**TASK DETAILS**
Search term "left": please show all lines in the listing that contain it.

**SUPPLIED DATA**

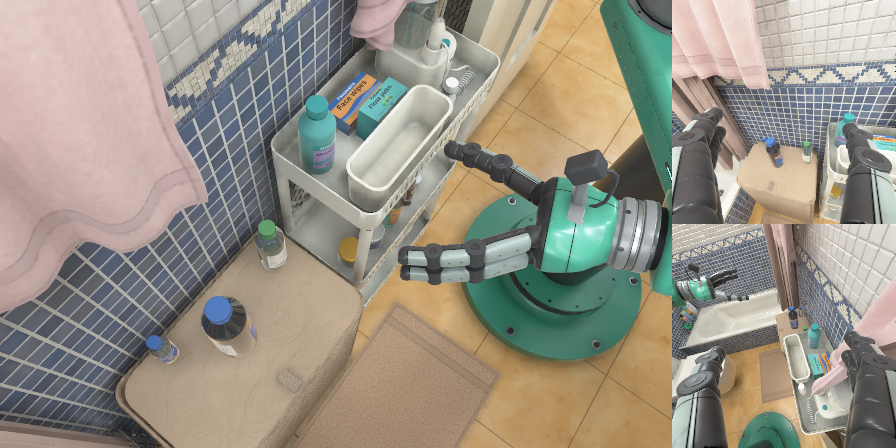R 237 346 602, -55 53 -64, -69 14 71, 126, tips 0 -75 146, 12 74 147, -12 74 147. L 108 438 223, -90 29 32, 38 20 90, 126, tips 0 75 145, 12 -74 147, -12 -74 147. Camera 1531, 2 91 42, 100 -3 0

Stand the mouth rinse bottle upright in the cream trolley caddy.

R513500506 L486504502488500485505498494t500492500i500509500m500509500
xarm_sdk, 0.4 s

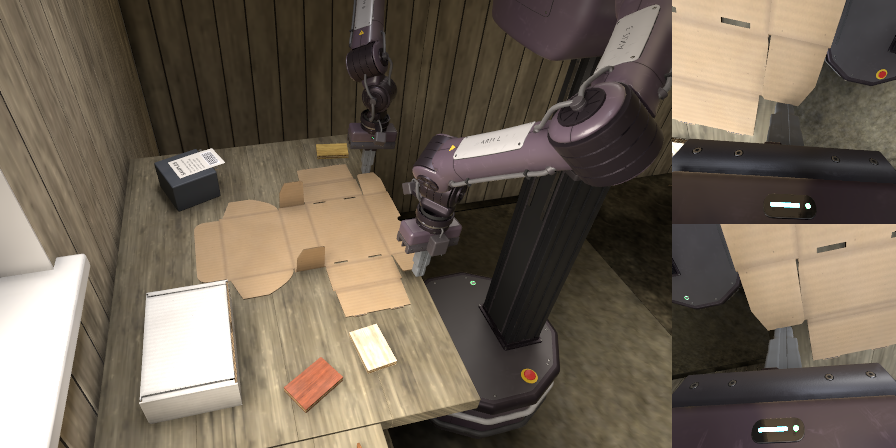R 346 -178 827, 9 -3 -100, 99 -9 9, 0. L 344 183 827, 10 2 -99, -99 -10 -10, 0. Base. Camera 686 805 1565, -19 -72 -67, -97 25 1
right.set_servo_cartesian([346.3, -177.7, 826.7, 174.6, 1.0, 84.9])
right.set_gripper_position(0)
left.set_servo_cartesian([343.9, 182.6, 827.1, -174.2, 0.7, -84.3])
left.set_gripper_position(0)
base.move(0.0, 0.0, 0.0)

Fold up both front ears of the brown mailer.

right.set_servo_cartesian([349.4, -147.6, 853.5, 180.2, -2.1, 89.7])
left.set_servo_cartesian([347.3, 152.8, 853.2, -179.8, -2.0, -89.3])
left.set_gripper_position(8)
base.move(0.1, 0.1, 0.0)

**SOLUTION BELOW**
left.set_servo_cartesian([343.9, 182.6, 827.1, -174.2, 0.7, -84.3])
left.set_gripper_position(0)
left.set_servo_cartesian([347.3, 152.8, 853.2, -179.8, -2.0, -89.3])
left.set_gripper_position(8)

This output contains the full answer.